Arachne was the daughter of Idmon, and lived in the Greek city of Colophon in Lydia (the western part of modern-day Turkey). She was a fine weaver and dyer, but unfortunately she was also a very self-important and conceited young lady, and claimed that she was a better weaver than Athene.

Athene was, amongst her other attributes and responsibilities, the goddess of weaving, and she was naturally angered by Arachne's declaration. She confronted Arachne in the guise of an elderly crone and warned her of the danger of offending the gods.

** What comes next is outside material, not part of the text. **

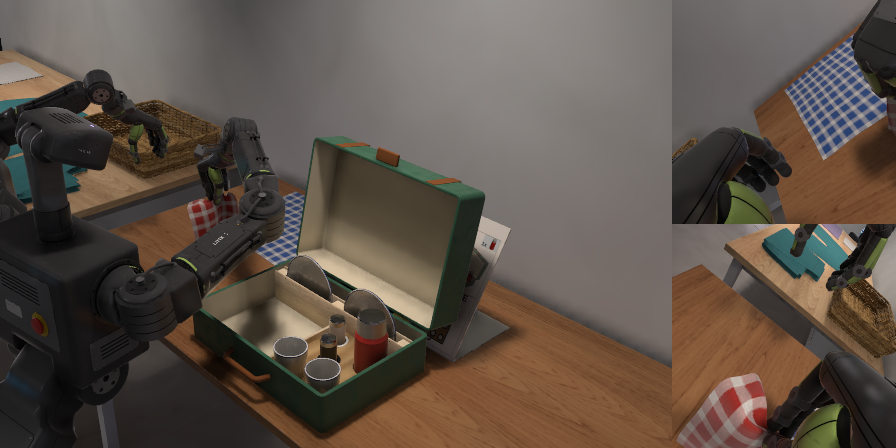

Arachne, however, declined to heed the warning. She mocked the old woman, and announced that she would willingly compete with Athene in weaving at any time.

Athene dropped her disguise and the contest was under way. Athene's tapestry showed her victory over Poseidon, while Arachne's work focussed on Zeus; his seduction of Leda, his seduction of Europa, his seduction of Danae. Athene had to concede that Arachne's work was superb, but the young woman's outrageous choice of subject and disrespect to the father of the gods infuriated her; she lashed out at the tapestry and loom, tearing it apart and striking Arachne on the head.

Arachne realised then just how foolish she had been to behave with such impertinence and impiety towards the gods, and hung herself in remorse.

Athene took pity on the silly young woman and, sprinkling her body with aconite, turned her into a spider, from whence we get the word arachnids as the class-name for the spider family.



Arachne and Athene. Painting by Jean-Jacques-Francois LeBarbier

 Athene's Contest with Poseidon

Cecrops, the first king of Athens, wanted to find a patron god for his city. Two gods were particularly interested, Poseidon and Athene. Cecrops asked them to each produce a gift for his city.

Poseidon struck the ground with his trident, and a sparkling stream appeared. The water, however, proved brackish, and barely drinkable.

Athene then stepped forth, stuck her spear in the ground, and produced the olive tree as a symbol of peace and prosperity.

Cecrops declared Athene the winner of the contest, and named his city after her.

Poseidon was mightily displeased and cursed Athens with a shortage of water. Athens has suffered from water supply problems since that time.